JSAP1とJLPの二重欠損マウスにおける生育遅延と進行性の神経細胞脱落
JSAP1, JLPタンパク質は、脳で高い発現を示すことが知られている。そこで、Cre-loxPシステムを用いて、背側終脳特異的JSAP1, JLP二重欠損(Jsap1:Jlp cdKO)マウスの作出・解析を行った。その結果、Jsap1:Jlp cdKOマウスは生育遅延を起こし、生後5週間以内にすべて死亡することがわかった。また、Jsap1:Jlp cdKOマウスでは、側脳室の拡大、および大脳皮質2/3層・5層における神経細胞の進行性脱落が認められた。しかし、背側終脳特異的JSAP1(あるいはJLP)単独欠損マウスは正常に生育し、組織学的解析でも側脳室の拡大や神経細胞脱落は観察されなかった。これらの結果から、JSAP1とJLPは機能的冗長性を持ち、脳の発達において重要な役割を担っていること、さらに、JSAP1, JLP欠失は進行性の神経細胞脱落を誘導することが明らかになった。
軸索輸送におけるJSAP1とJLPの役割とその分子機構
神経細胞におけるJSAP1, JLPの役割を詳細に調べるために、JSAP1, JLP欠失が誘導可能な海馬神経細胞の初代培養系を構築した。このin vitro実験系は、Cre組換え酵素を発現させることによってJsap1, Jlp遺伝子の破壊が可能である。本研究ではCre発現アデノウイルス(Ad-Cre)を用い、まず、Ad-Cre感染後3日目(3 dpi)でJSAP1, JLPタンパク質が消失することを確認した。その後さらに解析を進め、軸索腫大、軸索変性、および神経細胞死が経時的(それぞれ7 dpi, 10 dpi, 14 dpi)に起こることを見出した。これらの結果から、JSAP1, JLPは軸索輸送に関与しており、JSAP1, JLP欠失による軸索輸送障害は神経変性(軸索変性・神経細胞死)を引き起こすことが示唆された。
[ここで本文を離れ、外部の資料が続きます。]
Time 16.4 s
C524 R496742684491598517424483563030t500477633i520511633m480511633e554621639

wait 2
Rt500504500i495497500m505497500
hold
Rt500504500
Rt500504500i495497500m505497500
JSAP1, JLPはキネシン-1と相互作用することが知られている。そこで、ミトコンドリアおよびアミロイド前駆体タンパク質(キネシン-1の積荷)に注目して、Ad-Cre感染3 dpiにおける軸索内での動きをタイムラプス法を用いて調べた。その結果、JSAP1, JLPが欠失した神経細胞では、順向性(キネシン依存性)軸索輸送の障害が認められた。キネシン-3の積荷(シナプトフィジン、シナプトタグミン-1)についても同様の解析を行ったが、JSAP1, JLP欠失による軸索輸送障害は検出できなかった。さらに、JSAP1(あるいはJLP)発現レンチウイルスを用いてレスキュー実験を行った。野生型JSAP1(あるいは野生型JLP)は、JSAP1, JLP欠失によるキネシン-1依存性の軸索輸送障害および神経変性をレスキューしたが、キネシン-1重鎖結合ドメインを欠く変異JSAP1(あるいは変異JLP)の場合には、レスキュー効果は認められなかった。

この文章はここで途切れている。